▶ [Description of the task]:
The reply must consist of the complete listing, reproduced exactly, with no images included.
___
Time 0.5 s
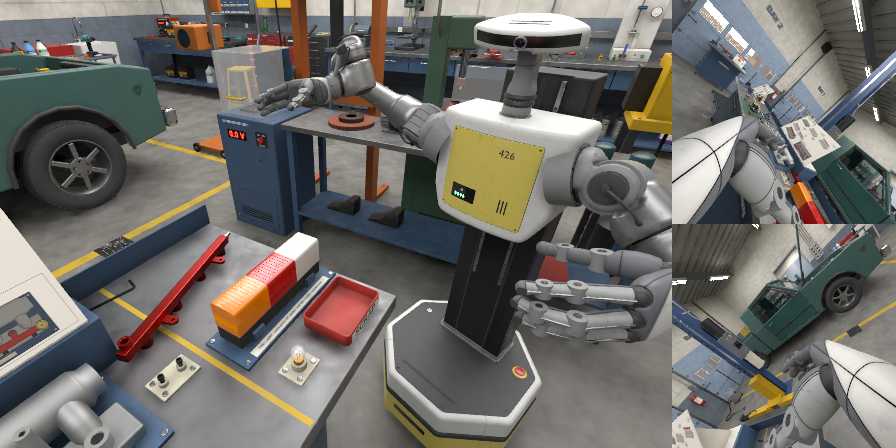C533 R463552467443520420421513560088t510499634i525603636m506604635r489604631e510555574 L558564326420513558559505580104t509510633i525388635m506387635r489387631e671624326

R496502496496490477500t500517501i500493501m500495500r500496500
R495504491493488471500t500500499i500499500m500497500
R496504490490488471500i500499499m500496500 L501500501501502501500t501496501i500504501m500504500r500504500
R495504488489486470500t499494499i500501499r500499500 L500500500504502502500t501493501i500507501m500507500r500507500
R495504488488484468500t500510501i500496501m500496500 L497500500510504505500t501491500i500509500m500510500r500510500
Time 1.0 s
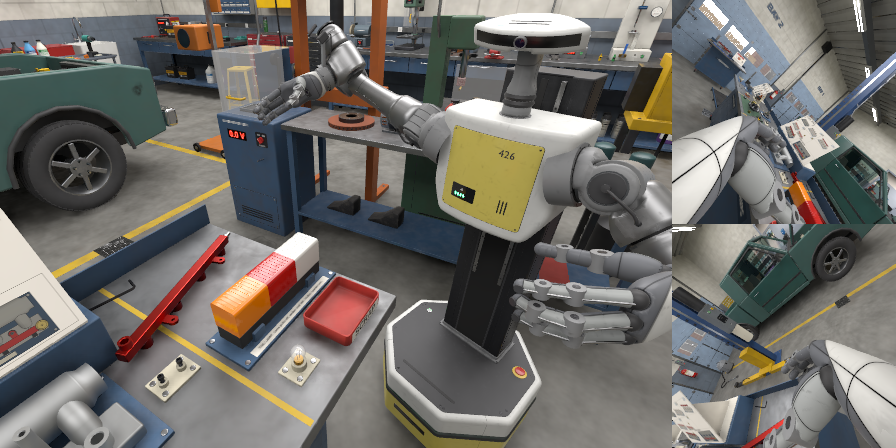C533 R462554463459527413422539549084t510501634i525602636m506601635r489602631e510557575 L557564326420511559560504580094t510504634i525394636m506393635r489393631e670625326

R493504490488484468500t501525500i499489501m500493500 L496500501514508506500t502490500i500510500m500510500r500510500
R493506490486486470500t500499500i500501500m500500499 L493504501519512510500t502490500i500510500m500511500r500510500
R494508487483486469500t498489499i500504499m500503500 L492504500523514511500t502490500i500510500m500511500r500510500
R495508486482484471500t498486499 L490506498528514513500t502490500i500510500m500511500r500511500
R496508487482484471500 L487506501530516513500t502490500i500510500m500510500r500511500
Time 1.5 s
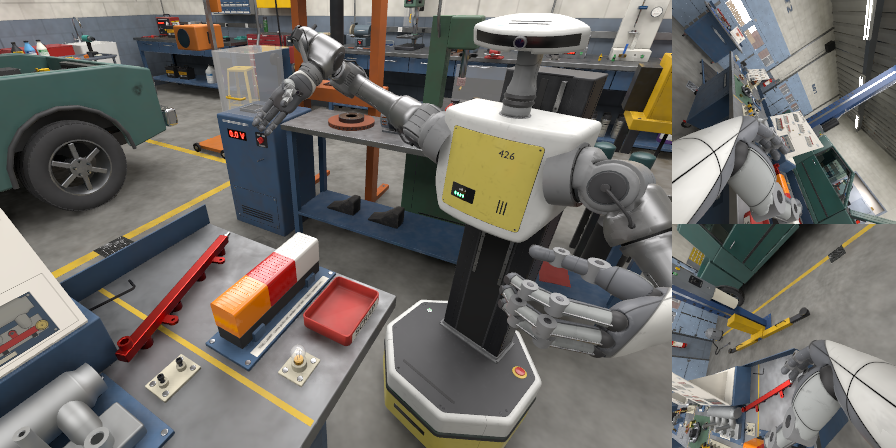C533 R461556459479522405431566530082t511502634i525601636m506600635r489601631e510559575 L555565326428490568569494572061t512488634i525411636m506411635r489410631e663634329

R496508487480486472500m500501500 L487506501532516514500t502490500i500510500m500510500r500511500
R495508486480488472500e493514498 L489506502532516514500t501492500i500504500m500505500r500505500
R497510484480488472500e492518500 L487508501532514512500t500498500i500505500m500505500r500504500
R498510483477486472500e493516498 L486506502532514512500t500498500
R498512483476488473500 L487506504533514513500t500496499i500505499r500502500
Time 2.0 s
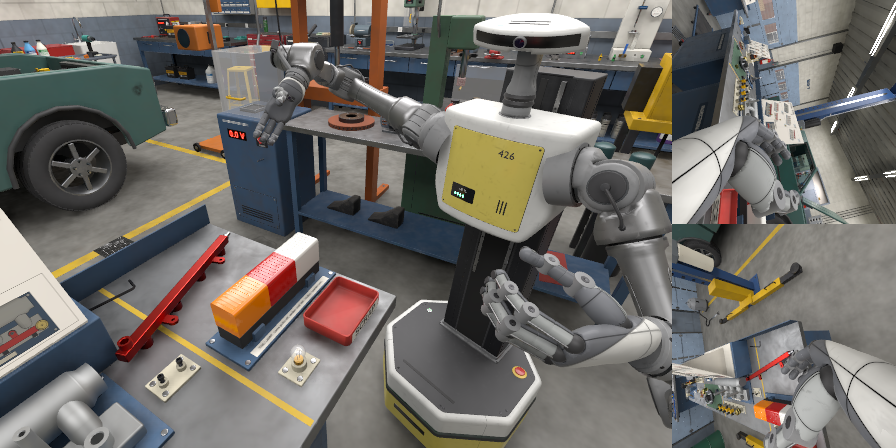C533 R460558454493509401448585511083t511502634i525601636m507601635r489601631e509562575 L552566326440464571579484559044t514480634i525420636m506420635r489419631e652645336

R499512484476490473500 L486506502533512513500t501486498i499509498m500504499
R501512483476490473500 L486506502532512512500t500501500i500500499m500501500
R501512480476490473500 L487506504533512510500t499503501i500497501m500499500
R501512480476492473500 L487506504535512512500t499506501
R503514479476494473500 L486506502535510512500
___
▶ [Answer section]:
Time 0.5 s
C533 R463552467443520420421513560088t510499634i525603636m506604635r489604631e510555574 L558564326420513558559505580104t509510633i525388635m506387635r489387631e671624326

R496502496496490477500t500517501i500493501m500495500r500496500
R495504491493488471500t500500499i500499500m500497500
R496504490490488471500i500499499m500496500 L501500501501502501500t501496501i500504501m500504500r500504500
R495504488489486470500t499494499i500501499r500499500 L500500500504502502500t501493501i500507501m500507500r500507500
R495504488488484468500t500510501i500496501m500496500 L497500500510504505500t501491500i500509500m500510500r500510500
Time 1.0 s
C533 R462554463459527413422539549084t510501634i525602636m506601635r489602631e510557575 L557564326420511559560504580094t510504634i525394636m506393635r489393631e670625326

R493504490488484468500t501525500i499489501m500493500 L496500501514508506500t502490500i500510500m500510500r500510500
R493506490486486470500t500499500i500501500m500500499 L493504501519512510500t502490500i500510500m500511500r500510500
R494508487483486469500t498489499i500504499m500503500 L492504500523514511500t502490500i500510500m500511500r500510500
R495508486482484471500t498486499 L490506498528514513500t502490500i500510500m500511500r500511500
R496508487482484471500 L487506501530516513500t502490500i500510500m500510500r500511500
Time 1.5 s
C533 R461556459479522405431566530082t511502634i525601636m506600635r489601631e510559575 L555565326428490568569494572061t512488634i525411636m506411635r489410631e663634329

R496508487480486472500m500501500 L487506501532516514500t502490500i500510500m500510500r500511500
R495508486480488472500e493514498 L489506502532516514500t501492500i500504500m500505500r500505500
R497510484480488472500e492518500 L487508501532514512500t500498500i500505500m500505500r500504500
R498510483477486472500e493516498 L486506502532514512500t500498500
R498512483476488473500 L487506504533514513500t500496499i500505499r500502500
Time 2.0 s
C533 R460558454493509401448585511083t511502634i525601636m507601635r489601631e509562575 L552566326440464571579484559044t514480634i525420636m506420635r489419631e652645336

R499512484476490473500 L486506502533512513500t501486498i499509498m500504499
R501512483476490473500 L486506502532512512500t500501500i500500499m500501500
R501512480476490473500 L487506504533512510500t499503501i500497501m500499500
R501512480476492473500 L487506504535512512500t499506501
R503514479476494473500 L486506502535510512500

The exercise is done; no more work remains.